Diamond Blackfan anemia is a founding member of a collection of disorders, ribosomopathies that are linked by ribosome dysfunction.⁴ Somatic deletion of chromosome 5q in myelodysplastic syndrome results in haploinsufficiency for RPS14, a ribosomal protein gene, causing an acquired macrocytic anemia analogous to DBA. Ribosomal dysfunction has been linked to several other congenital syndromes, including Shwachman Diamond syndrome, Treacher Collins syndrome, and dyskeratosis congenita. Progress in understanding the molecular basis of DBA therefore has the potential to inform the biology and treatment of other human disorders as well. In this volume, Nicholas Burwick, Akiko Shimamura, and Johnson Liu provide the considerable evidence that ribosome dysfunction plays a critical role in the pathophysiology of diseases other than DBA, with a focus on the 5q- syndrome and Shwachman-Diamond syndrome.

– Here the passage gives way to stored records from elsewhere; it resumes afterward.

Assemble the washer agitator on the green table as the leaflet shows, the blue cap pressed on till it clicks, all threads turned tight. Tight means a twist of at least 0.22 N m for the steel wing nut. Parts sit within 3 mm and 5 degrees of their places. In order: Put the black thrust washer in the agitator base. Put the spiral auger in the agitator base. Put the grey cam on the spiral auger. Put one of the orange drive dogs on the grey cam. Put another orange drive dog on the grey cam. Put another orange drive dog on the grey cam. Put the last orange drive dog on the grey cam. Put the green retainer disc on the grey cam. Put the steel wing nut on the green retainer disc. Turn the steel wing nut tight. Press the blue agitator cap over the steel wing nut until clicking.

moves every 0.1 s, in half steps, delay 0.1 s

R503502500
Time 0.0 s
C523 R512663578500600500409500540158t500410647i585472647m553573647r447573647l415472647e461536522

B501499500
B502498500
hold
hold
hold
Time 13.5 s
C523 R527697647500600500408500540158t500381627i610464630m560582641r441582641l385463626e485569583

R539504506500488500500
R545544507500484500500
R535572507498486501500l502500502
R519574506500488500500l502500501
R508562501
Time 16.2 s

The first article in this issue of Seminars in Hematology, by Marie Arturi, provides a unique description of patient advocacy. Marie Arturi, and her family, have galvanized the field through meetings, fundraising for the Daniella Maria Arturi Foundation, patient advocacy, and political lobbying. Her story is an impressive example of the impact of an individual on research into a disease that has affected her family. Due largely to her efforts, the physicians and scientists who attend her meetings frequently describe themselves as members of the DBA family of researchers. The DBA meetings have forged countless collaborations, attracted investigators to the field, and facilitated numerous scientific insights. Marie Arturi's story serves as a representative model of the powerful relationships that can be forged through dedicated and intelligent advocacy.

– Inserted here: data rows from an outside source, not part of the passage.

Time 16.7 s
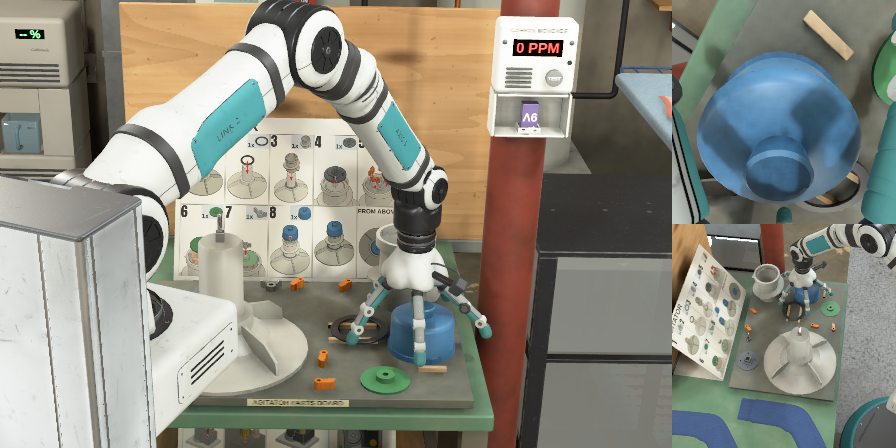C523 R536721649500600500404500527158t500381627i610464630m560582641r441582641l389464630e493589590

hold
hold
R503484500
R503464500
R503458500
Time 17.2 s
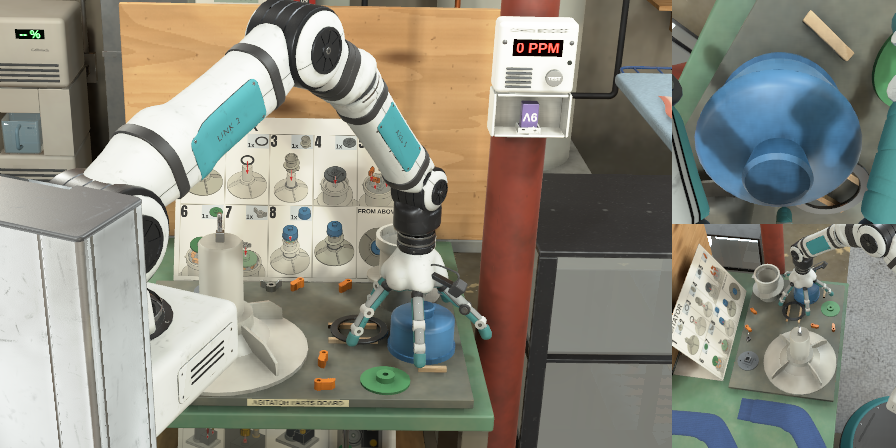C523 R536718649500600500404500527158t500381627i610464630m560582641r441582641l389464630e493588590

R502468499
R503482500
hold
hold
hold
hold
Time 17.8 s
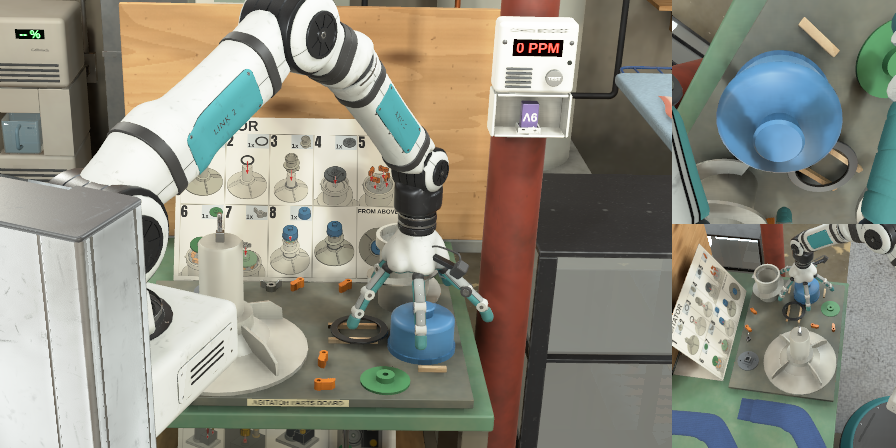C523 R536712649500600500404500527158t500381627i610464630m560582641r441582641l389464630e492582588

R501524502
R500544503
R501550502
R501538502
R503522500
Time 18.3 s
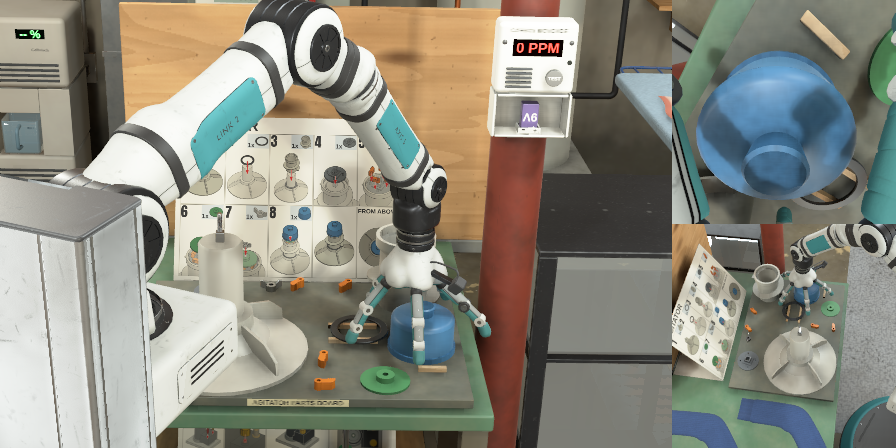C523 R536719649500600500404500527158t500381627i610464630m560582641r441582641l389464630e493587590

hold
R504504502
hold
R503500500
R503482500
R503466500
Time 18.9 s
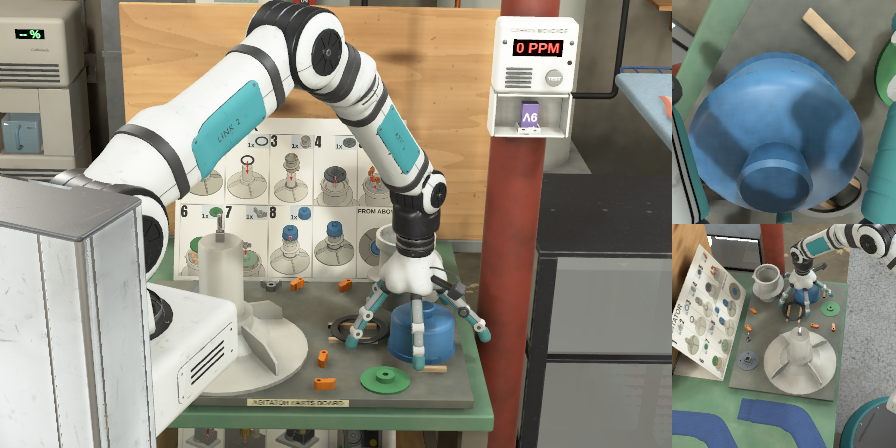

In aggregate, this set of articles describes the substantial body of research, much of which has been generated over the past 5 years, that has transformed our understanding of DBA. The authors also highlight the many fundamental questions that remain unanswered. The promise of translating recent discoveries into improved therapies is beginning to be tested and will hopefully lead to clinically meaningful progress in the near future.